Construir uma cobertura solar sobre estacionamento exige muito mais aço e fundação do que instalar painéis em telhados planos, elevando o custo em até 5 vezes, segundo o Yale Environment 360. Mesmo assim, projetos como o do Aeroporto de Evansville, no Indiana, mostram que o retorno existe: as coberturas sobre 368 vagas geraram US$ 310.000 de lucro já no primeiro ano de operação.
| País | Abordagem | Situação |
|---|---|---|
| FrançaLei APER 2023-175 | Obrigação legal: 50% de cobertura solar em estacionamentos acima de 1.500 m² | Lei em vigor |
| Estados UnidosSem lei federal | Projetos em aeroportos, universidades e varejistas; incentivos variam por estado | Expansão crescente |
| CanadáToronto lidera debate | Revisão de zoneamento em curso; potencial para cobrir 50–80% da demanda elétrica da cidade | Em discussão |
O que esperar nos próximos anos?
O mercado global de coberturas solares para estacionamentos foi avaliado em US$ 548 milhões em 2025 e deve dobrar até 2034, crescendo cerca de 10% ao ano.
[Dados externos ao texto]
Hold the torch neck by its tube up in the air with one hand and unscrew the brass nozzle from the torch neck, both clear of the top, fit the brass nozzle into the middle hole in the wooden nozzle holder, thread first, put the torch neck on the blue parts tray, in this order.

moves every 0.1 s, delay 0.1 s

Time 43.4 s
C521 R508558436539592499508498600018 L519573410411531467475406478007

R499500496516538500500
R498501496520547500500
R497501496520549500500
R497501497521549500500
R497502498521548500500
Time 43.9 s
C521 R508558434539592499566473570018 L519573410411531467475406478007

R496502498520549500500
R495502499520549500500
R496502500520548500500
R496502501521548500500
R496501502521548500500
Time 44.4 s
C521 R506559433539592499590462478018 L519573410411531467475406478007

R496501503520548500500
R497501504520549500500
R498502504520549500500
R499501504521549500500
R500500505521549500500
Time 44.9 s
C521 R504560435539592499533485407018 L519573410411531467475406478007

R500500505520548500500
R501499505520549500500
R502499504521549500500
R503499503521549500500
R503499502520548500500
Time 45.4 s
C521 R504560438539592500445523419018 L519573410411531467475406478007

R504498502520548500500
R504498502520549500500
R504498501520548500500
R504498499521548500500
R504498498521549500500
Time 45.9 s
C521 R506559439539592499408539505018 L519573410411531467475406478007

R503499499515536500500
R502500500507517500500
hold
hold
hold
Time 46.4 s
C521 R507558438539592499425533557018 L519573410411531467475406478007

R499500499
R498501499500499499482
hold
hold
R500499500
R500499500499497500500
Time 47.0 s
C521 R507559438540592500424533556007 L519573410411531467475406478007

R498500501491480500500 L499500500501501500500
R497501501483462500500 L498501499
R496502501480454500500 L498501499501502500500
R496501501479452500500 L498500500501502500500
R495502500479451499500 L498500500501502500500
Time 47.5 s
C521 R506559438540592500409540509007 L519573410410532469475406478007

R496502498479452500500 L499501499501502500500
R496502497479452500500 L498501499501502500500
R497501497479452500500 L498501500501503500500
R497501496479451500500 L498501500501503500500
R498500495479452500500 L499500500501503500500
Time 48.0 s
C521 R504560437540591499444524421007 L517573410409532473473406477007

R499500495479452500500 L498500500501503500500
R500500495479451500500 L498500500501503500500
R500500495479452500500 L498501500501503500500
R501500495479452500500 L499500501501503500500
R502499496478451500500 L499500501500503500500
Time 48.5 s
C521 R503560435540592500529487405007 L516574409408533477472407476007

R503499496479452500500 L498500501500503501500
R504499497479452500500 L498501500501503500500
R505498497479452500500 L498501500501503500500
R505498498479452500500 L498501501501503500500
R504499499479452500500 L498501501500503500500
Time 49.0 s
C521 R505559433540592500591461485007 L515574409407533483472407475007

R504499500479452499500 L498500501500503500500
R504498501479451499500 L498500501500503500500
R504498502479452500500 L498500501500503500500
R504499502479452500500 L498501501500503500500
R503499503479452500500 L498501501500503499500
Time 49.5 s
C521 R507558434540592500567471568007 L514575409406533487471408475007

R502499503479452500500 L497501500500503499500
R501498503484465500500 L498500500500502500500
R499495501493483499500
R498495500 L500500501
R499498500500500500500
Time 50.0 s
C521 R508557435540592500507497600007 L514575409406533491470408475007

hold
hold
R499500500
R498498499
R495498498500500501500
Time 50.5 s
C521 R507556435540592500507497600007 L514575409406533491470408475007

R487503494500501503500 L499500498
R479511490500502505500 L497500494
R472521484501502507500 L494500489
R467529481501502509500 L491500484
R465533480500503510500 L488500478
À medida que os preços dos painéis caem e mais países seguem o modelo da França, a tendência é que esse tipo de infraestrutura deixe de ser exceção e passe a ser padrão nos grandes estacionamentos ao redor do mundo, combinando geração de energia, conforto térmico e recarga de veículos elétricos no mesmo espaço.